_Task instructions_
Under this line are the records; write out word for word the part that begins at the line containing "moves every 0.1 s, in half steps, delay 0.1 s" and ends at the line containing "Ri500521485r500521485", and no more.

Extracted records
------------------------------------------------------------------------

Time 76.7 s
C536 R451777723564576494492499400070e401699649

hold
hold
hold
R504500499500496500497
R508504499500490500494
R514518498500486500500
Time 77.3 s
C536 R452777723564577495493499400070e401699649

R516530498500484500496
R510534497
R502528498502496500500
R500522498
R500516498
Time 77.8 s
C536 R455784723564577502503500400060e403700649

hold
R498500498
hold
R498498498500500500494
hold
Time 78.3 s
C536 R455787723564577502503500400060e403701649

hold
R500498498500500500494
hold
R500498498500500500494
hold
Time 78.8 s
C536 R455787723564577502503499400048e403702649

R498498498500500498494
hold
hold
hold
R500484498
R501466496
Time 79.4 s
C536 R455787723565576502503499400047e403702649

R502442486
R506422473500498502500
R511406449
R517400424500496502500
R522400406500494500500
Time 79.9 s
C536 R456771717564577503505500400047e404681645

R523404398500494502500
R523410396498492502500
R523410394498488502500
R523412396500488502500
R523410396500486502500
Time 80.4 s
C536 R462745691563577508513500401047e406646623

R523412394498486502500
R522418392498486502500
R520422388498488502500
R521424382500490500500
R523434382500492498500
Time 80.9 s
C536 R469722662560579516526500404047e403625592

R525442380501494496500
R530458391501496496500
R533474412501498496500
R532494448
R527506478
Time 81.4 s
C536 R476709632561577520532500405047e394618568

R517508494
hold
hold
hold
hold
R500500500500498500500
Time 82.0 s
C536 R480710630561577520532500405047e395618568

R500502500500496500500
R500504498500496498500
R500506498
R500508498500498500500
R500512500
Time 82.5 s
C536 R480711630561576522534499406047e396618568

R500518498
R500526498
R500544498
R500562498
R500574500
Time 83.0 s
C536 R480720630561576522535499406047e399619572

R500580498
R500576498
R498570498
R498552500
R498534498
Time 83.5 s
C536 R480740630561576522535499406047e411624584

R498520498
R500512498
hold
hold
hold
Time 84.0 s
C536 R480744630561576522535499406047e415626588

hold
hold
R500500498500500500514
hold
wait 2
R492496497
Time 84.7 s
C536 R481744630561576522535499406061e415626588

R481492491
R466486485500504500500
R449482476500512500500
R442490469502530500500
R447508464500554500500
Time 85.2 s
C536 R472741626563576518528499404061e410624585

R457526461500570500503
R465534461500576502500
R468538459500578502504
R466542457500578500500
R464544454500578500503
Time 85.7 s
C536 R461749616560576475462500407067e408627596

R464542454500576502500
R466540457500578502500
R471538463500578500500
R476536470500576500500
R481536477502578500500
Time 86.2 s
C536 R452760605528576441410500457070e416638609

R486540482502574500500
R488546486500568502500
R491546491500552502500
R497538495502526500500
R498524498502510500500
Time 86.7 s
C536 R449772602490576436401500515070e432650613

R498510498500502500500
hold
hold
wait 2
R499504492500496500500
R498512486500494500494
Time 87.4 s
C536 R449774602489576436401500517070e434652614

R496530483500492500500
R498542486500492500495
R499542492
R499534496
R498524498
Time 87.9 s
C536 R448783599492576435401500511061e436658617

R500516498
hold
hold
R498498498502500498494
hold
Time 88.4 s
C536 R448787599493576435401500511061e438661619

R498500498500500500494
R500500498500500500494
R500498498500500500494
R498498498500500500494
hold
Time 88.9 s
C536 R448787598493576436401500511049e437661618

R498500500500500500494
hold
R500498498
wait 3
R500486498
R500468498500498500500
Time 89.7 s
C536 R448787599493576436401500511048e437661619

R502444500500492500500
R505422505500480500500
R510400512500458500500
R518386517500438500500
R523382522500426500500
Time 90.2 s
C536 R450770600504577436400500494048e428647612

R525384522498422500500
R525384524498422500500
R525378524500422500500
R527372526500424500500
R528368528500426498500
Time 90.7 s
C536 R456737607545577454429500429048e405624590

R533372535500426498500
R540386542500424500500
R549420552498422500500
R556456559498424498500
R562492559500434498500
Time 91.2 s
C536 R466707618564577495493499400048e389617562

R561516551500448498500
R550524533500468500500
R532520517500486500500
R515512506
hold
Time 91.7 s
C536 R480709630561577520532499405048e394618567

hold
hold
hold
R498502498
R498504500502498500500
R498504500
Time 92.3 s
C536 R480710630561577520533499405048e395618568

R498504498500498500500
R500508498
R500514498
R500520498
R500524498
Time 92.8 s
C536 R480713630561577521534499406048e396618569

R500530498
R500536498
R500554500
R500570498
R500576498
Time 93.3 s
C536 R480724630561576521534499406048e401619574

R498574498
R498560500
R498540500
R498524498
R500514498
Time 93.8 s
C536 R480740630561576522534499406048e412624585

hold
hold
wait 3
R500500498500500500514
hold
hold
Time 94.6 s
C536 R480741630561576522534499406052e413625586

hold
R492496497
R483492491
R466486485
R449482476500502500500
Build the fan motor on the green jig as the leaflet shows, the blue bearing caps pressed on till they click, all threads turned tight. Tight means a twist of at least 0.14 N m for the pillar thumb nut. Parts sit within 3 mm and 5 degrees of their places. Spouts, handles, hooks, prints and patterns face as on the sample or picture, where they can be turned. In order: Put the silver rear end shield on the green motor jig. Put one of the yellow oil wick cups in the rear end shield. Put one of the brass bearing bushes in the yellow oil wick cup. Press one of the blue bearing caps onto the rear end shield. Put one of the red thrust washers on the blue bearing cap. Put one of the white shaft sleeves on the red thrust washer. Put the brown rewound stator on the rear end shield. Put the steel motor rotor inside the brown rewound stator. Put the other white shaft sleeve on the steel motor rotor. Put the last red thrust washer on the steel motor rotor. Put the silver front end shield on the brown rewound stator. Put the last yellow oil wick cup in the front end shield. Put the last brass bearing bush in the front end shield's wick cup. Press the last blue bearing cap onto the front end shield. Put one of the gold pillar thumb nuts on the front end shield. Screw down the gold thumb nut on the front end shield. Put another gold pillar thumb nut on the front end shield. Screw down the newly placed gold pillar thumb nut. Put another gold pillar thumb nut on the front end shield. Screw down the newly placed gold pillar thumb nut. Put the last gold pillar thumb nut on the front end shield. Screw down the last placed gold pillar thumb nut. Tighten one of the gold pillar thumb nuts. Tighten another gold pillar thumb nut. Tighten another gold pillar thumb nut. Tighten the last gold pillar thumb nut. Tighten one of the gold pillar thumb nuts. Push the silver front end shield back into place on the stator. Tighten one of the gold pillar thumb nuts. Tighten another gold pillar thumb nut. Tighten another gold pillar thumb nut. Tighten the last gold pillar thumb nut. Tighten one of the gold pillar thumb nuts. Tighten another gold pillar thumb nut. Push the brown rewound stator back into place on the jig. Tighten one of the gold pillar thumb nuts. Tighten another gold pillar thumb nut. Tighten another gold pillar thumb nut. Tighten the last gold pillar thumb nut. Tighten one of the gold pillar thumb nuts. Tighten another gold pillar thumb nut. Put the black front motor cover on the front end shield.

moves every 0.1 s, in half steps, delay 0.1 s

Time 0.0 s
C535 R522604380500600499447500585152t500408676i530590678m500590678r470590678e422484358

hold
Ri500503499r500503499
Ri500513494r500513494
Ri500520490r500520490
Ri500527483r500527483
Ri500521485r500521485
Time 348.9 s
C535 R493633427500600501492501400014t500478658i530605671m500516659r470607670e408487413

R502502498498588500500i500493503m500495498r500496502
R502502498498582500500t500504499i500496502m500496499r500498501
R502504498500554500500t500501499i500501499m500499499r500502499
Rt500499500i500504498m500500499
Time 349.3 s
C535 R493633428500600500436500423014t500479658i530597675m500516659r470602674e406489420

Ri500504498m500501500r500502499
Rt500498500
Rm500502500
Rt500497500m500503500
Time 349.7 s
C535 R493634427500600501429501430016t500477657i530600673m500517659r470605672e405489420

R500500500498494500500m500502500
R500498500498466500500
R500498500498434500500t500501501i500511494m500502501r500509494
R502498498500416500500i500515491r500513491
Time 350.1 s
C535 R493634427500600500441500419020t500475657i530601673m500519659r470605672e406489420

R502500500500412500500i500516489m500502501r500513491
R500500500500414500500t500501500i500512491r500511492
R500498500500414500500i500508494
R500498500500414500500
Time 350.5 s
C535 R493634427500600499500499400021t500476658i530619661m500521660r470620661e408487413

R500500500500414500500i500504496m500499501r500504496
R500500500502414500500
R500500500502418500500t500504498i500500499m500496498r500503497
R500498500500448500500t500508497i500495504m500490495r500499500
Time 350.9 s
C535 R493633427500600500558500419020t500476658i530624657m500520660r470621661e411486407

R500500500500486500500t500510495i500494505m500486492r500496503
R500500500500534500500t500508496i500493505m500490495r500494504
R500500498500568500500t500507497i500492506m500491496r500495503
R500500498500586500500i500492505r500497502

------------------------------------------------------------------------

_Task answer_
moves every 0.1 s, in half steps, delay 0.1 s

Time 0.0 s
C535 R522604380500600499447500585152t500408676i530590678m500590678r470590678e422484358

hold
Ri500503499r500503499
Ri500513494r500513494
Ri500520490r500520490
Ri500527483r500527483
Ri500521485r500521485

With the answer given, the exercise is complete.